Details
-
Improvement
-
Status: Resolved
-
Low
-
Resolution: Won't Fix
-
None
-
None
Description
In my very long post on CASSANDRA-6602, I mentioned a more aggressive windowing strategy, which looks for opportunities to compact into larger SSTables sooner. The original approach was that when we have min_threshold windows of the same size and another one of the same size appears next to them, those windows (not including the newest addition) merge. This new approach doesn't wait for a (min_threshold+1)th one. As soon as min_threshold windows of one size are created, they merge at once. The only exception is the "incoming window", which stays outside of merging with other windows until it is no longer the incoming window.

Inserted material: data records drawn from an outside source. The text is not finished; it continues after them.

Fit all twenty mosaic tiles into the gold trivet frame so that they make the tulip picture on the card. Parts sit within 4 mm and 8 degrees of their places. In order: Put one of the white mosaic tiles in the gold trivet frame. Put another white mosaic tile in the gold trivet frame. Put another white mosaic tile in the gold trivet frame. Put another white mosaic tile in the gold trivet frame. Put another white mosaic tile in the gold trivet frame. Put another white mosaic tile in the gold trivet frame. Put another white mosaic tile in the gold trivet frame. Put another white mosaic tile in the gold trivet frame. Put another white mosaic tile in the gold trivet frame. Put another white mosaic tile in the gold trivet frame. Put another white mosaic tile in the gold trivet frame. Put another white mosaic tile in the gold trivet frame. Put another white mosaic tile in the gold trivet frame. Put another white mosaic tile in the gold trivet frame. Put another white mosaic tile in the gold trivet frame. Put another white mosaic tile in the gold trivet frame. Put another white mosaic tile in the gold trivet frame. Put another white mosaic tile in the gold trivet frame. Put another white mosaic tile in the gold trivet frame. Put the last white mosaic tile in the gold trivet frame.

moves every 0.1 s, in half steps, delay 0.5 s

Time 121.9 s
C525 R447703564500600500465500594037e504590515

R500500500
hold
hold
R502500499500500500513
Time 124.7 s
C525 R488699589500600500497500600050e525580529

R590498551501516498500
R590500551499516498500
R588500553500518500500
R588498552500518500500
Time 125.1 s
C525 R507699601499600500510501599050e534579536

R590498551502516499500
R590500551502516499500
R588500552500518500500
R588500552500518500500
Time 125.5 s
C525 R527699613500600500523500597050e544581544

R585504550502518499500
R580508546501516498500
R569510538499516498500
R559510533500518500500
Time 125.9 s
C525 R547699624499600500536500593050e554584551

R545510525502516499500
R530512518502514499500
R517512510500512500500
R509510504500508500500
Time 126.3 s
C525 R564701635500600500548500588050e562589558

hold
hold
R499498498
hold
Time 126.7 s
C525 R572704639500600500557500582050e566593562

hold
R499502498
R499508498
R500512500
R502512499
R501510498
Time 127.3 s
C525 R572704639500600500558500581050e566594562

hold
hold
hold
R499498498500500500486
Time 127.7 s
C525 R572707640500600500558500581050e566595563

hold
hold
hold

This does mean that occasionally more than min_threshold SSTables, not all of similar size get compacted, intentionally. For example, let's say min_threshold is 4, then if we have 3 windows size 16, 3 windows size 4 and just get a 4th size 1 window that isn't the incoming window, we immediately merge all of those into a size 64 window. Typically we expect one SSTable to be in each window with a file size corresponding to the window size in some unit of measure. So we merge roughly 10 SSTables in that scenario.
These bigger compactions happen rarely, about as often as a similar thing happens in STCS (on occasion the number of SSTables gets very small). This tweak to DTCS is meant to mimic that behavior in STCS. It has been observed that DTCS typically has 50% to 100% more SSTables than STCS, so this is a way to counter that.